Conversely, if just 10 percent of users in a given social media community largely agree with your stances, you will be more tolerant toward diverse opinions that contradict your own. “There’s a certain chance that some users will end up in communities where it’s very homogenous and 99 percent of users are disagreeing with them,” said Törnberg. “That will cause them to leave, and you get this feedback effect just because of the structure of interaction. But if you have a filter bubble effect, where everyone is shown 10 percent of their own type, that creates a possibility for you to find the people who you agree with within the community. And that stabilizes the entire dynamics so it doesn’t tip over to one side or the other and become extreme or overly homogenous.”

Törnberg found some confirmation of those dynamics when he analyzed an actual online echo chamber: the subreddit r/MensRights. He found that members of the subreddit were more likely to leave if their posts diverged too far, linguistically, from the community’s center of gravity.

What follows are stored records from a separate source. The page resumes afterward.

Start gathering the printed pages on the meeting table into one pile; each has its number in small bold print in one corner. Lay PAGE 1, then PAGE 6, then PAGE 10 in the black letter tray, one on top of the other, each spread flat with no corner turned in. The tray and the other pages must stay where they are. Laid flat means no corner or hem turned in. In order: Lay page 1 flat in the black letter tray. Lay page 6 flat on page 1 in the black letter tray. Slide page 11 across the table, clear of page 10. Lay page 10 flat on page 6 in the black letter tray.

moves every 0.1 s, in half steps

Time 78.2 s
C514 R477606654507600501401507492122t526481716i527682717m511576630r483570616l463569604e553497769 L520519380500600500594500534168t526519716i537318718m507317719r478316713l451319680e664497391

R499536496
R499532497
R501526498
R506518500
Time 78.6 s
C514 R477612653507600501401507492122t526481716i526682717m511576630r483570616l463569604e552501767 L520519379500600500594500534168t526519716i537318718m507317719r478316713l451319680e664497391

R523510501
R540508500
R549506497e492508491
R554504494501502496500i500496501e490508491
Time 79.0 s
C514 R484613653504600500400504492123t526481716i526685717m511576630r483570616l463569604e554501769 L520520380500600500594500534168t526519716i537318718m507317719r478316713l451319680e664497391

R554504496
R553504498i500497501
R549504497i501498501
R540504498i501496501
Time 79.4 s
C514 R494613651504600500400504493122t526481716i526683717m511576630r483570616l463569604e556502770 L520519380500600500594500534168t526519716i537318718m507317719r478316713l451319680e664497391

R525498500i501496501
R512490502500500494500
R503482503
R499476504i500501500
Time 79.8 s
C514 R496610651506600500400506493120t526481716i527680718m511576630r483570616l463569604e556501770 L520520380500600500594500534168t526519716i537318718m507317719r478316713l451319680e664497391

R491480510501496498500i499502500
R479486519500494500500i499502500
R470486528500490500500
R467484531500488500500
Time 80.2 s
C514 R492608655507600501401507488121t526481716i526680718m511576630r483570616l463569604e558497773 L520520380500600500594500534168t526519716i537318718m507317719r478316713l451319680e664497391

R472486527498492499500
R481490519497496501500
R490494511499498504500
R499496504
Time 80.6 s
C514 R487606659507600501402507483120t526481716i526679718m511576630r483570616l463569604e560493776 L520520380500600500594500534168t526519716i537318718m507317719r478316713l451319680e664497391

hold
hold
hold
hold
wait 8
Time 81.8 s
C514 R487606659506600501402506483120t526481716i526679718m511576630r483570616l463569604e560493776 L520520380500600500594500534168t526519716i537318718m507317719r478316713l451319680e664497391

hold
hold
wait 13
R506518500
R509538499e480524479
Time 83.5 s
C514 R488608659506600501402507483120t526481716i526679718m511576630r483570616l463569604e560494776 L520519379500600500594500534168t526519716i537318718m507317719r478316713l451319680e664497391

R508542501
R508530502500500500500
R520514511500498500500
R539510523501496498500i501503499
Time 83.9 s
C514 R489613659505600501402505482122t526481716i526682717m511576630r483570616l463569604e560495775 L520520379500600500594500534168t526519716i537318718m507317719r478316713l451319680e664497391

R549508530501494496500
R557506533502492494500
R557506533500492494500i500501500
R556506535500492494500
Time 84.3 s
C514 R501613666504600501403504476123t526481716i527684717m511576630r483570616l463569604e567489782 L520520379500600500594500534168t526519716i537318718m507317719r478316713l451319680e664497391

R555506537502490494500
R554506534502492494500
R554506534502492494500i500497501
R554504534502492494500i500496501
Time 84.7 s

“Who are the users leaving the community?” said Törnberg. “The users that are more ideologically distant are more likely to leave. So it captures the same mechanism of feedback dynamics, where the community becomes more homogenous and more extreme because users leave—[and they leave] because they feel it’s becoming too homogenous and extreme. Eventually it tips over to one direction. And of course, as the community becomes more extreme, there’s this boiling the frog effect where the users who stay are influenced by the community and become more extreme.”